La scuola, per molti studenti, rappresentava l’unico momento di aggregazione; un posto sicuro, che oggi viene meno. A chi crede, resta la fede: sugli status WhatsApp degli studenti, in ogni frase che loro scrivono, torna imponente l’invocazione a Dio, di qualsiasi religione esso sia. I ragazzi musulmani, la scorsa settimana, seguendo l’esempio della comunità islamica italiana, hanno osservato un giorno di digiuno.
“Anche in Gambia è arrivato il coronavirus”, racconta Lamin. Il paziente zero sarebbe un pakistano che, vista la chiusura dell’aeroporto di Banjul, ha ben pensato di raggiungere il Gambia via terra, attraversando il Senegal. Si è sentito male due volte, la prima volta è stato portato ad una clinica, ma non gli è stato riscontrato nulla. Poi si è sentito male di nuovo, e la diagnosi è stata chiara: COVID-19. A nulla sono valse le cure, il paziente è morto. Nei giorni precedenti si era mosso parecchio, era andato anche nella moschea più grande della città di Serekunda. “Stanno ricostruendo i suoi spostamenti, stanno verificando chi è entrato in contatto con lui”, continua Lamin. Intanto, in Gambia, le scuole sono chiuse ma, a breve, le lezioni riprenderanno, seppur con una veste insolita: “Si trasmetteranno in tv e sulle stazioni radio – spiega Lamin – ad ogni ora ci sarà una lezione dedicata ai diversi gradi di scuola. Non abbiamo grandi mezzi in Gambia, ma non ci vogliamo arrendere”, dice. La voce però si spezza, davanti alla realtà.
E così facendo apre il vaso di Pandora, dando adito a quella che è la paura più grande di tutti: una pandemia del genere, la maggior parte dei paesi africani, con il loro sistema sanitario, non sarebbe in grado di curarla.

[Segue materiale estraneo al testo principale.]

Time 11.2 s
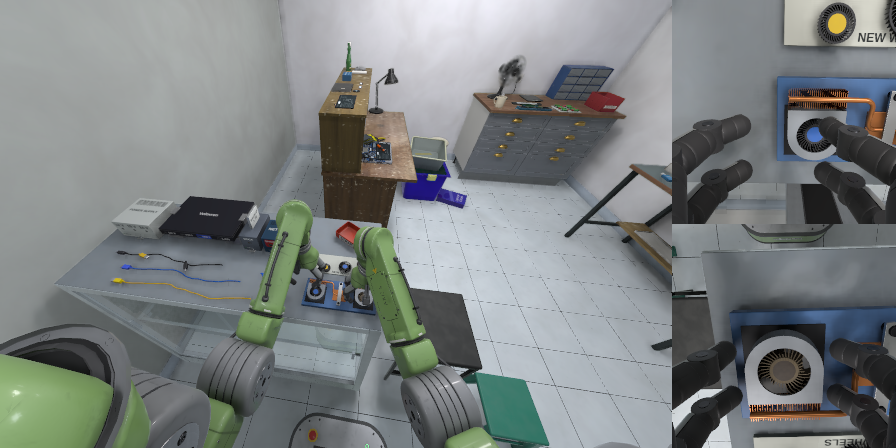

Si rischia una mattanza umana, peggio di quello che dittatura, imperialismo e impoverimento hanno scatenato, negli ultimi decenni. Lo sanno i miei studenti, ne sono consapevoli. E’ per questo che, nelle ultime settimane, mettono in guardia i familiari e gli amici nei loro paesi di origine. “Non è un gioco, rimanete a casa, lavatevi le mani, starnutite nella piega del gomito”, ripetono con forza fregandosene dei giga a disposizione. Ma è difficile cambiare la mentalità di un popolo. Difficile predicare la distanza sociale, quando si vive in ambienti piccoli e promiscui. Difficile invocare i comportamenti corretti da seguire, quando le condizioni igieniche sono carenti. Ed ecco che le loro grida risuonano, rimbombano, infrangendosi nell’eco che le restituisce al mittente. Eccoli i miei studenti, profeti inascoltati, Cassandre del ventunesimo secolo, testimoni inermi di una pandemia che rischia di travolgere il loro continente.